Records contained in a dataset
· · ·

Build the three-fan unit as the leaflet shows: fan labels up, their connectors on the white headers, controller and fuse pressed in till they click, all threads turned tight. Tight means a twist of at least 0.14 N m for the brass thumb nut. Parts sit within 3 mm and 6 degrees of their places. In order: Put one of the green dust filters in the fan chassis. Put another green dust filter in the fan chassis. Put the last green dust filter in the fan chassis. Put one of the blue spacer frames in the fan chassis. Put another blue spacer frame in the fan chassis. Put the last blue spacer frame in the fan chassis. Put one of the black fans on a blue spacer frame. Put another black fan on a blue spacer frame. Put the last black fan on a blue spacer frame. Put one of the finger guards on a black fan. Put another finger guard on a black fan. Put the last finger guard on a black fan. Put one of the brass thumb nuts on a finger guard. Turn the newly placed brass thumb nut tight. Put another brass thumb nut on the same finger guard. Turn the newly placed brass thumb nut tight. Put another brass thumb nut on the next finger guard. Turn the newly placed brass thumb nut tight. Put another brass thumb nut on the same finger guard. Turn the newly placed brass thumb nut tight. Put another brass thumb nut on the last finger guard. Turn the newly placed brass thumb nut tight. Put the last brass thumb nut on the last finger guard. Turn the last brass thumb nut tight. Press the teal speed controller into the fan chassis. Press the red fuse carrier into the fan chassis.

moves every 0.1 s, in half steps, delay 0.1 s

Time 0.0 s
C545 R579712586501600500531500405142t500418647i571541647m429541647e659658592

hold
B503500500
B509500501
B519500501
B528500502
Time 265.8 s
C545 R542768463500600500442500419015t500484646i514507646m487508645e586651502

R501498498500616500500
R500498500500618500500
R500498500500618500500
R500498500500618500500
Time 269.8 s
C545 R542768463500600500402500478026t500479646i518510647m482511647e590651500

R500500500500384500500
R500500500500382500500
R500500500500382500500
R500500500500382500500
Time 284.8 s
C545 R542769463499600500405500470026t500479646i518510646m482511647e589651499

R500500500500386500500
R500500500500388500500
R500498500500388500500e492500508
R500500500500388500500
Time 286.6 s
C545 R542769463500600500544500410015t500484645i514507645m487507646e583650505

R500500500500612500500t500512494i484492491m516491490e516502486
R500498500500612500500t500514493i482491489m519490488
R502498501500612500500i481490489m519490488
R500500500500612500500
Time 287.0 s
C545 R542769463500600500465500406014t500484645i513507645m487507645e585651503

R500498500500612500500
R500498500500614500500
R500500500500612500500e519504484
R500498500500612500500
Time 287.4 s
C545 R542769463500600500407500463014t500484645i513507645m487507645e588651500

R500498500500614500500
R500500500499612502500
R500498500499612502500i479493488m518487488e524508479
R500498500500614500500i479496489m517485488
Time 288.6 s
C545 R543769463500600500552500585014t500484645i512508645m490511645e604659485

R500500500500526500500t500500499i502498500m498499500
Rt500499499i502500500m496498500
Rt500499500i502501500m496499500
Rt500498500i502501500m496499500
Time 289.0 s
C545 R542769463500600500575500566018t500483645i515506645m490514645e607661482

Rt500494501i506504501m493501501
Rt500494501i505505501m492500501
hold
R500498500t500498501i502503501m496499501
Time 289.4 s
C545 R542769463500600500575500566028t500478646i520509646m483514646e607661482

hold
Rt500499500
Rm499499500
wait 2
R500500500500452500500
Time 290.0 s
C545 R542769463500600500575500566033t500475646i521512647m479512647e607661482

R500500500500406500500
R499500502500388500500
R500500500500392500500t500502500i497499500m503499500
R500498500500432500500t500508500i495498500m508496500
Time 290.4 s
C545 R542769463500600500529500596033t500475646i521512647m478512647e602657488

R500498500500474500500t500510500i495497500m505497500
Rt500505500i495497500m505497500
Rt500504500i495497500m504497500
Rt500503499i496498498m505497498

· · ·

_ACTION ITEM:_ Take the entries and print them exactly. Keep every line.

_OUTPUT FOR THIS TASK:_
Build the three-fan unit as the leaflet shows: fan labels up, their connectors on the white headers, controller and fuse pressed in till they click, all threads turned tight. Tight means a twist of at least 0.14 N m for the brass thumb nut. Parts sit within 3 mm and 6 degrees of their places. In order: Put one of the green dust filters in the fan chassis. Put another green dust filter in the fan chassis. Put the last green dust filter in the fan chassis. Put one of the blue spacer frames in the fan chassis. Put another blue spacer frame in the fan chassis. Put the last blue spacer frame in the fan chassis. Put one of the black fans on a blue spacer frame. Put another black fan on a blue spacer frame. Put the last black fan on a blue spacer frame. Put one of the finger guards on a black fan. Put another finger guard on a black fan. Put the last finger guard on a black fan. Put one of the brass thumb nuts on a finger guard. Turn the newly placed brass thumb nut tight. Put another brass thumb nut on the same finger guard. Turn the newly placed brass thumb nut tight. Put another brass thumb nut on the next finger guard. Turn the newly placed brass thumb nut tight. Put another brass thumb nut on the same finger guard. Turn the newly placed brass thumb nut tight. Put another brass thumb nut on the last finger guard. Turn the newly placed brass thumb nut tight. Put the last brass thumb nut on the last finger guard. Turn the last brass thumb nut tight. Press the teal speed controller into the fan chassis. Press the red fuse carrier into the fan chassis.

moves every 0.1 s, in half steps, delay 0.1 s

Time 0.0 s
C545 R579712586501600500531500405142t500418647i571541647m429541647e659658592

hold
B503500500
B509500501
B519500501
B528500502
Time 265.8 s
C545 R542768463500600500442500419015t500484646i514507646m487508645e586651502

R501498498500616500500
R500498500500618500500
R500498500500618500500
R500498500500618500500
Time 269.8 s
C545 R542768463500600500402500478026t500479646i518510647m482511647e590651500

R500500500500384500500
R500500500500382500500
R500500500500382500500
R500500500500382500500
Time 284.8 s
C545 R542769463499600500405500470026t500479646i518510646m482511647e589651499

R500500500500386500500
R500500500500388500500
R500498500500388500500e492500508
R500500500500388500500
Time 286.6 s
C545 R542769463500600500544500410015t500484645i514507645m487507646e583650505

R500500500500612500500t500512494i484492491m516491490e516502486
R500498500500612500500t500514493i482491489m519490488
R502498501500612500500i481490489m519490488
R500500500500612500500
Time 287.0 s
C545 R542769463500600500465500406014t500484645i513507645m487507645e585651503

R500498500500612500500
R500498500500614500500
R500500500500612500500e519504484
R500498500500612500500
Time 287.4 s
C545 R542769463500600500407500463014t500484645i513507645m487507645e588651500

R500498500500614500500
R500500500499612502500
R500498500499612502500i479493488m518487488e524508479
R500498500500614500500i479496489m517485488
Time 288.6 s
C545 R543769463500600500552500585014t500484645i512508645m490511645e604659485

R500500500500526500500t500500499i502498500m498499500
Rt500499499i502500500m496498500
Rt500499500i502501500m496499500
Rt500498500i502501500m496499500
Time 289.0 s
C545 R542769463500600500575500566018t500483645i515506645m490514645e607661482

Rt500494501i506504501m493501501
Rt500494501i505505501m492500501
hold
R500498500t500498501i502503501m496499501
Time 289.4 s
C545 R542769463500600500575500566028t500478646i520509646m483514646e607661482

hold
Rt500499500
Rm499499500
wait 2
R500500500500452500500
Time 290.0 s
C545 R542769463500600500575500566033t500475646i521512647m479512647e607661482

R500500500500406500500
R499500502500388500500
R500500500500392500500t500502500i497499500m503499500
R500498500500432500500t500508500i495498500m508496500
Time 290.4 s
C545 R542769463500600500529500596033t500475646i521512647m478512647e602657488

R500498500500474500500t500510500i495497500m505497500
Rt500505500i495497500m505497500
Rt500504500i495497500m504497500
Rt500503499i496498498m505497498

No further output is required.